Both Raksha and Rajeela emphasised that there is a need for a community of female filmmakers to share energy and protect one another. ‘‘There should be equality in crew composition at every level. Changes need to start from the Film Development Board and unions themselves.’’
Among the participants themselves, the conversation is more layered.
Male participant Grishm Shrestha said he approaches his work without a strict gender lens. ‘‘I believe I have the right to tell the story of my sister, my mother, or my daughter,’’ he said. ‘‘The important thing is to do the research.’’
Still, he acknowledged that perspective has its limits. When asked if a female mentor could have added something to a story with women at its centre, he said: ‘‘Of course, I realise that. While a man might understand the emotions of a father, he might not fully grasp the specific emotions of a mother. Having a female mentor would have brought another dimension.’’

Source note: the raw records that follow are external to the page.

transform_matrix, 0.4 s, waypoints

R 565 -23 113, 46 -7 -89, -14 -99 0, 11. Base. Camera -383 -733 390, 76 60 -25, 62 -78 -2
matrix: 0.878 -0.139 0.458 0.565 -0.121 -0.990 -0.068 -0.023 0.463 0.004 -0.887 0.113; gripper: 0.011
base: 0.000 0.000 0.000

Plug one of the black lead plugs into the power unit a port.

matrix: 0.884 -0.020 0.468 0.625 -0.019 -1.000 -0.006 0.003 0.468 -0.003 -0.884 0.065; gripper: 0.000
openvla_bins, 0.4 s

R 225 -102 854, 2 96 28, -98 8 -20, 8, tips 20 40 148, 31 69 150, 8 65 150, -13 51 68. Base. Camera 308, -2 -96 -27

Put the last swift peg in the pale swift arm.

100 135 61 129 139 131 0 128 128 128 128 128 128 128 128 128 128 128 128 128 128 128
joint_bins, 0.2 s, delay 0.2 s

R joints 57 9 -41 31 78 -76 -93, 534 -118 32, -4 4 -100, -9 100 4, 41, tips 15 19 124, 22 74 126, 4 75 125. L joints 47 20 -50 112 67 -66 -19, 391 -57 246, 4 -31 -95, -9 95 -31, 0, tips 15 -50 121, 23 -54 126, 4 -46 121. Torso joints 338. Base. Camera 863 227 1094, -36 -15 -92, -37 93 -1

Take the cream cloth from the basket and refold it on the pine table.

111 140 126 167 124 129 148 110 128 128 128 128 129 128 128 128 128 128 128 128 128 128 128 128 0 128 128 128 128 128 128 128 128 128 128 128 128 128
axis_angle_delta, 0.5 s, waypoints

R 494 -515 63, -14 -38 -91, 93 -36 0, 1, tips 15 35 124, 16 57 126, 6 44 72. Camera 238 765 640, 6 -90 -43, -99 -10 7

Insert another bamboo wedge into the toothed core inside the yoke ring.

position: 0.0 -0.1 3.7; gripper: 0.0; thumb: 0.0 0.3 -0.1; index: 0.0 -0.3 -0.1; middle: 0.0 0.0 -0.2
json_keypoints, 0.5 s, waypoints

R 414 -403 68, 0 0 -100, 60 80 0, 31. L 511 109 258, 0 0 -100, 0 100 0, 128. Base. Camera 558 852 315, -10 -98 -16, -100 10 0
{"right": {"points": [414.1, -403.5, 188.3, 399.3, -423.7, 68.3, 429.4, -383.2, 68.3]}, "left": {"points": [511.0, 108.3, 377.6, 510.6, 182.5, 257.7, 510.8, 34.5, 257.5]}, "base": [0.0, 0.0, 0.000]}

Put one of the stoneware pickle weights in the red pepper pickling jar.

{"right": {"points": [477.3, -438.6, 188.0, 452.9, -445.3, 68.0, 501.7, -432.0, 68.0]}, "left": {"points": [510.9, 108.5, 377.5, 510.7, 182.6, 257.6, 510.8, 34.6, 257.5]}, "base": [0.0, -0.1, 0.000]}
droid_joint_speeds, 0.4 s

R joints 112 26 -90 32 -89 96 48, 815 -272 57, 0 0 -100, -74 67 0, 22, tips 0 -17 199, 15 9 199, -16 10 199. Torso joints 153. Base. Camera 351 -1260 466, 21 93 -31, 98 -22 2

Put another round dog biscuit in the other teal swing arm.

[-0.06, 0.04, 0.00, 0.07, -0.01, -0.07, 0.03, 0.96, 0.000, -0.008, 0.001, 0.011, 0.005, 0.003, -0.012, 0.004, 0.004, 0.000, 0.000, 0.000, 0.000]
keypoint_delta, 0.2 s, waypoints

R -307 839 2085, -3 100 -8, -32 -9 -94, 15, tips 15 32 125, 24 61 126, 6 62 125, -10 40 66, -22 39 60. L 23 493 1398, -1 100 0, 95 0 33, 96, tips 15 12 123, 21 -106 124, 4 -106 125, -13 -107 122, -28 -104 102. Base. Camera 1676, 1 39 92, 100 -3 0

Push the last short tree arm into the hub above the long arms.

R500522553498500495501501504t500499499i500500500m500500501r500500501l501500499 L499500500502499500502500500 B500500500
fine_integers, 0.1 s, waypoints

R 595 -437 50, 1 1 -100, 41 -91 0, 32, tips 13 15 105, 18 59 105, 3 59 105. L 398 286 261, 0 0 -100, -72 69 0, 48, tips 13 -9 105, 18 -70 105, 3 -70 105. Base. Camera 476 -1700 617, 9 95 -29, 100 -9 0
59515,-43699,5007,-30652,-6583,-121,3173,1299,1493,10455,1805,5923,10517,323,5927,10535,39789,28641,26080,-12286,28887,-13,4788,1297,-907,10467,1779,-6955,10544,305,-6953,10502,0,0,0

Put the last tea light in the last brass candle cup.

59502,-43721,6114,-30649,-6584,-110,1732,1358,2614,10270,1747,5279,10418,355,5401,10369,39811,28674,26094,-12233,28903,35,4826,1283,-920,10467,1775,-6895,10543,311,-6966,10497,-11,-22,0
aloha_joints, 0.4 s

For female participant, Sanjila Jugjali Pun, one of the three women selected to direct a project at the lab and someone without formal film school training, the experience was both empowering and incomplete. Her team entered the lab knowing the composition of the mentoring panel.
‘‘We knew there was a 50-50 chance of not having women mentors,’’ she said. ‘‘It wasn’t like we did not know.’’ Their story is centred on women so they had raised the issue of wanting women mentors. To this they were very open and honest about their struggle of not finding other suitable mentors.
Pun said the effort to connect them with women in the industry has continued beyond the formal programme. ‘‘Even after the lab has ended, they are still trying to connect us with women directors and writers,’’ she said.
Nepal is a country where women make up 51 percent of the population. Stories about women have become some of the most commercially and critically significant works in Nepali cinema. And yet, the rooms where those stories are developed, funded, and selected remain overwhelmingly male.
The question is not whether women exist in sufficient numbers to be part of these spaces—they do. The question is why Nepal’s film industry continues to trust its stories predominantly to men—and whose silence it has learned to mistake for absence.